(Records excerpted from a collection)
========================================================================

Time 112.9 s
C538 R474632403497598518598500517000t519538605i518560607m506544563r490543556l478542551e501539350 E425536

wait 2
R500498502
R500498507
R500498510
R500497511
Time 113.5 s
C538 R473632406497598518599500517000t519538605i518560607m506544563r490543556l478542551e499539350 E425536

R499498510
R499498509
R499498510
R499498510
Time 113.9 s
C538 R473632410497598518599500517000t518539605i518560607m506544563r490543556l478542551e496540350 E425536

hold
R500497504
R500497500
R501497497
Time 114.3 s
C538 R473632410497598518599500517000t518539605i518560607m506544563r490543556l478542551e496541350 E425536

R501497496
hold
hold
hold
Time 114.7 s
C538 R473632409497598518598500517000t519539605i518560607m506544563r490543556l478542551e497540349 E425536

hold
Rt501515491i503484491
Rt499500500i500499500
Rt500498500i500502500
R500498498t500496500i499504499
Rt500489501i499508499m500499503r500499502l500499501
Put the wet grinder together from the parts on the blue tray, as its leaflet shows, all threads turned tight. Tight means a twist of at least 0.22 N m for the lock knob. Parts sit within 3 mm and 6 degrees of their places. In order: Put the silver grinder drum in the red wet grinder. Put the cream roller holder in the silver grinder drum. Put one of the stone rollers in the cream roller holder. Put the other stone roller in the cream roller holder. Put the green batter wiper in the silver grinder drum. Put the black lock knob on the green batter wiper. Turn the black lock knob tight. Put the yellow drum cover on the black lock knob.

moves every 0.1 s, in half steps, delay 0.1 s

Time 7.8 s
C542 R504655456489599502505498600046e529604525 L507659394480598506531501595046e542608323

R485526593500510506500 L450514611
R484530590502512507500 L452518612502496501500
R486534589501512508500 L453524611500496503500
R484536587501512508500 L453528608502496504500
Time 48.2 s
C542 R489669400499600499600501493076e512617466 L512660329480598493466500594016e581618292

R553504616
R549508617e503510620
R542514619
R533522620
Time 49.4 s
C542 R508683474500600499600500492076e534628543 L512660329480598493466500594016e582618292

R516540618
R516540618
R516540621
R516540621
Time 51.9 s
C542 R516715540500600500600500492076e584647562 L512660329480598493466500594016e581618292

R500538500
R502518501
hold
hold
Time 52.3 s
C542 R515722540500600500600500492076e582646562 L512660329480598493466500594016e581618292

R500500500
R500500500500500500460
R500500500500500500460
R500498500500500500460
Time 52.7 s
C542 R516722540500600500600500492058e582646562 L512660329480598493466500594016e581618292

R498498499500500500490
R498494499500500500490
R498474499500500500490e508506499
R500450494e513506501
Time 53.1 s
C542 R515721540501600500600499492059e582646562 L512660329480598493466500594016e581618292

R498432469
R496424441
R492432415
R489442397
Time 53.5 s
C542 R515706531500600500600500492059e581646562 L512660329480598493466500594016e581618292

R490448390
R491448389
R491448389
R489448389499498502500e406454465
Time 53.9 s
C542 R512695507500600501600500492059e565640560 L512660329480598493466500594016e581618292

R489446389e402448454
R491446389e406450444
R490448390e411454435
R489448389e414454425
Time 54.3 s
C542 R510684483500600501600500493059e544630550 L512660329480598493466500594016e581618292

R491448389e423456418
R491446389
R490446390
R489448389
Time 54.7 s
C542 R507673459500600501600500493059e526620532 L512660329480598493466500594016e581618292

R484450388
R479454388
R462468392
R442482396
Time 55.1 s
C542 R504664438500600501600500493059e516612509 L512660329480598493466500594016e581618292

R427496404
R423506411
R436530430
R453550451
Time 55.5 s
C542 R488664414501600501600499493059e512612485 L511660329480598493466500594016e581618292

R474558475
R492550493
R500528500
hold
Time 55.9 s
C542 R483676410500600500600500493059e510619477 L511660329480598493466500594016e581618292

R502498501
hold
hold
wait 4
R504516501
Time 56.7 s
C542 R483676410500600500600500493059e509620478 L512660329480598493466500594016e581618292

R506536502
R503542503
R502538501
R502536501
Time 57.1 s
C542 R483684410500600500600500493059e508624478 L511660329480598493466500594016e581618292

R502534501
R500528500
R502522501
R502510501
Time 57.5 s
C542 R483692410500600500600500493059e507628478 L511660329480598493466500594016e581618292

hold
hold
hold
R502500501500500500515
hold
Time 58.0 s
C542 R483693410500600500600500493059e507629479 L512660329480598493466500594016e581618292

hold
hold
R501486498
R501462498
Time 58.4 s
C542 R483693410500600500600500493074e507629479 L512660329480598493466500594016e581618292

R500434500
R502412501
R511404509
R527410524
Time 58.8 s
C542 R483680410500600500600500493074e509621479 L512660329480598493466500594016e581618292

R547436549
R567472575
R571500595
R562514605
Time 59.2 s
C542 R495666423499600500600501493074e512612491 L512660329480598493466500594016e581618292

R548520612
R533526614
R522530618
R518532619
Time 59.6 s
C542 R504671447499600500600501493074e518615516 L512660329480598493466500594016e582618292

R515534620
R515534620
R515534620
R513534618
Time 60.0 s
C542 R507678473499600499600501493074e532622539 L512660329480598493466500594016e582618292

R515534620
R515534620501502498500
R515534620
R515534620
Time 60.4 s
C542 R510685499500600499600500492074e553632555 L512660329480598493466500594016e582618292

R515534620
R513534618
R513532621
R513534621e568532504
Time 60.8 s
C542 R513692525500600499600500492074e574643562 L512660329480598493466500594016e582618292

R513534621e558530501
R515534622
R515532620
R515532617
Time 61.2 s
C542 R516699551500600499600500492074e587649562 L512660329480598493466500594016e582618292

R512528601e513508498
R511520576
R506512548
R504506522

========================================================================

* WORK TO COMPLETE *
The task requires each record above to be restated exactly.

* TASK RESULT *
Time 112.9 s
C538 R474632403497598518598500517000t519538605i518560607m506544563r490543556l478542551e501539350 E425536

wait 2
R500498502
R500498507
R500498510
R500497511
Time 113.5 s
C538 R473632406497598518599500517000t519538605i518560607m506544563r490543556l478542551e499539350 E425536

R499498510
R499498509
R499498510
R499498510
Time 113.9 s
C538 R473632410497598518599500517000t518539605i518560607m506544563r490543556l478542551e496540350 E425536

hold
R500497504
R500497500
R501497497
Time 114.3 s
C538 R473632410497598518599500517000t518539605i518560607m506544563r490543556l478542551e496541350 E425536

R501497496
hold
hold
hold
Time 114.7 s
C538 R473632409497598518598500517000t519539605i518560607m506544563r490543556l478542551e497540349 E425536

hold
Rt501515491i503484491
Rt499500500i500499500
Rt500498500i500502500
R500498498t500496500i499504499
Rt500489501i499508499m500499503r500499502l500499501
Put the wet grinder together from the parts on the blue tray, as its leaflet shows, all threads turned tight. Tight means a twist of at least 0.22 N m for the lock knob. Parts sit within 3 mm and 6 degrees of their places. In order: Put the silver grinder drum in the red wet grinder. Put the cream roller holder in the silver grinder drum. Put one of the stone rollers in the cream roller holder. Put the other stone roller in the cream roller holder. Put the green batter wiper in the silver grinder drum. Put the black lock knob on the green batter wiper. Turn the black lock knob tight. Put the yellow drum cover on the black lock knob.

moves every 0.1 s, in half steps, delay 0.1 s

Time 7.8 s
C542 R504655456489599502505498600046e529604525 L507659394480598506531501595046e542608323

R485526593500510506500 L450514611
R484530590502512507500 L452518612502496501500
R486534589501512508500 L453524611500496503500
R484536587501512508500 L453528608502496504500
Time 48.2 s
C542 R489669400499600499600501493076e512617466 L512660329480598493466500594016e581618292

R553504616
R549508617e503510620
R542514619
R533522620
Time 49.4 s
C542 R508683474500600499600500492076e534628543 L512660329480598493466500594016e582618292

R516540618
R516540618
R516540621
R516540621
Time 51.9 s
C542 R516715540500600500600500492076e584647562 L512660329480598493466500594016e581618292

R500538500
R502518501
hold
hold
Time 52.3 s
C542 R515722540500600500600500492076e582646562 L512660329480598493466500594016e581618292

R500500500
R500500500500500500460
R500500500500500500460
R500498500500500500460
Time 52.7 s
C542 R516722540500600500600500492058e582646562 L512660329480598493466500594016e581618292

R498498499500500500490
R498494499500500500490
R498474499500500500490e508506499
R500450494e513506501
Time 53.1 s
C542 R515721540501600500600499492059e582646562 L512660329480598493466500594016e581618292

R498432469
R496424441
R492432415
R489442397
Time 53.5 s
C542 R515706531500600500600500492059e581646562 L512660329480598493466500594016e581618292

R490448390
R491448389
R491448389
R489448389499498502500e406454465
Time 53.9 s
C542 R512695507500600501600500492059e565640560 L512660329480598493466500594016e581618292

R489446389e402448454
R491446389e406450444
R490448390e411454435
R489448389e414454425
Time 54.3 s
C542 R510684483500600501600500493059e544630550 L512660329480598493466500594016e581618292

R491448389e423456418
R491446389
R490446390
R489448389
Time 54.7 s
C542 R507673459500600501600500493059e526620532 L512660329480598493466500594016e581618292

R484450388
R479454388
R462468392
R442482396
Time 55.1 s
C542 R504664438500600501600500493059e516612509 L512660329480598493466500594016e581618292

R427496404
R423506411
R436530430
R453550451
Time 55.5 s
C542 R488664414501600501600499493059e512612485 L511660329480598493466500594016e581618292

R474558475
R492550493
R500528500
hold
Time 55.9 s
C542 R483676410500600500600500493059e510619477 L511660329480598493466500594016e581618292

R502498501
hold
hold
wait 4
R504516501
Time 56.7 s
C542 R483676410500600500600500493059e509620478 L512660329480598493466500594016e581618292

R506536502
R503542503
R502538501
R502536501
Time 57.1 s
C542 R483684410500600500600500493059e508624478 L511660329480598493466500594016e581618292

R502534501
R500528500
R502522501
R502510501
Time 57.5 s
C542 R483692410500600500600500493059e507628478 L511660329480598493466500594016e581618292

hold
hold
hold
R502500501500500500515
hold
Time 58.0 s
C542 R483693410500600500600500493059e507629479 L512660329480598493466500594016e581618292

hold
hold
R501486498
R501462498
Time 58.4 s
C542 R483693410500600500600500493074e507629479 L512660329480598493466500594016e581618292

R500434500
R502412501
R511404509
R527410524
Time 58.8 s
C542 R483680410500600500600500493074e509621479 L512660329480598493466500594016e581618292

R547436549
R567472575
R571500595
R562514605
Time 59.2 s
C542 R495666423499600500600501493074e512612491 L512660329480598493466500594016e581618292

R548520612
R533526614
R522530618
R518532619
Time 59.6 s
C542 R504671447499600500600501493074e518615516 L512660329480598493466500594016e582618292

R515534620
R515534620
R515534620
R513534618
Time 60.0 s
C542 R507678473499600499600501493074e532622539 L512660329480598493466500594016e582618292

R515534620
R515534620501502498500
R515534620
R515534620
Time 60.4 s
C542 R510685499500600499600500492074e553632555 L512660329480598493466500594016e582618292

R515534620
R513534618
R513532621
R513534621e568532504
Time 60.8 s
C542 R513692525500600499600500492074e574643562 L512660329480598493466500594016e582618292

R513534621e558530501
R515534622
R515532620
R515532617
Time 61.2 s
C542 R516699551500600499600500492074e587649562 L512660329480598493466500594016e582618292

R512528601e513508498
R511520576
R506512548
R504506522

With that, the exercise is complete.